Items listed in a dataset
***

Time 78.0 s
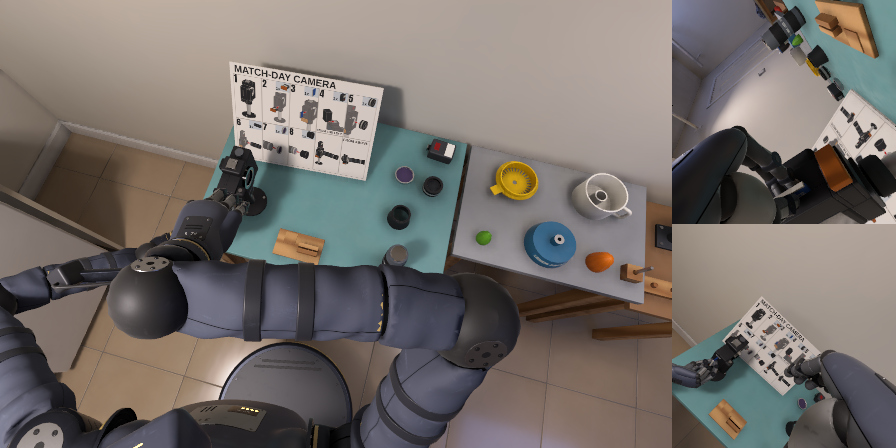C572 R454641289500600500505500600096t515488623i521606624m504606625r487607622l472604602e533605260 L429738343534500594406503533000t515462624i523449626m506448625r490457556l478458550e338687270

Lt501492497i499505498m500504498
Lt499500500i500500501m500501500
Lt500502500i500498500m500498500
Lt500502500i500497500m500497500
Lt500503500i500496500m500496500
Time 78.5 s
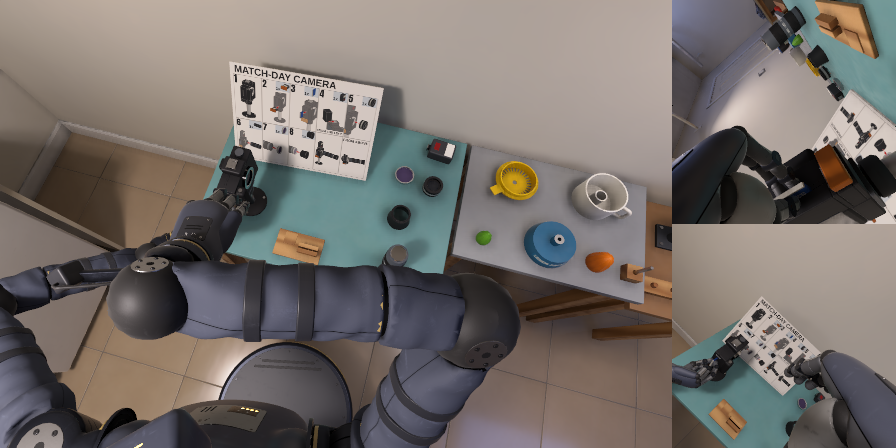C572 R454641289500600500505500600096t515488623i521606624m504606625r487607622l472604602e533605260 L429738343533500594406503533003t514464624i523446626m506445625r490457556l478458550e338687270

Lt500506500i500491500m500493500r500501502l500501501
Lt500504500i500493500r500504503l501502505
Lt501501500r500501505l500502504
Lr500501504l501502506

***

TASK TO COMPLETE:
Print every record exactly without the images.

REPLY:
Time 78.0 s
C572 R454641289500600500505500600096t515488623i521606624m504606625r487607622l472604602e533605260 L429738343534500594406503533000t515462624i523449626m506448625r490457556l478458550e338687270

Lt501492497i499505498m500504498
Lt499500500i500500501m500501500
Lt500502500i500498500m500498500
Lt500502500i500497500m500497500
Lt500503500i500496500m500496500
Time 78.5 s
C572 R454641289500600500505500600096t515488623i521606624m504606625r487607622l472604602e533605260 L429738343533500594406503533003t514464624i523446626m506445625r490457556l478458550e338687270

Lt500506500i500491500m500493500r500501502l500501501
Lt500504500i500493500r500504503l501502505
Lt501501500r500501505l500502504
Lr500501504l501502506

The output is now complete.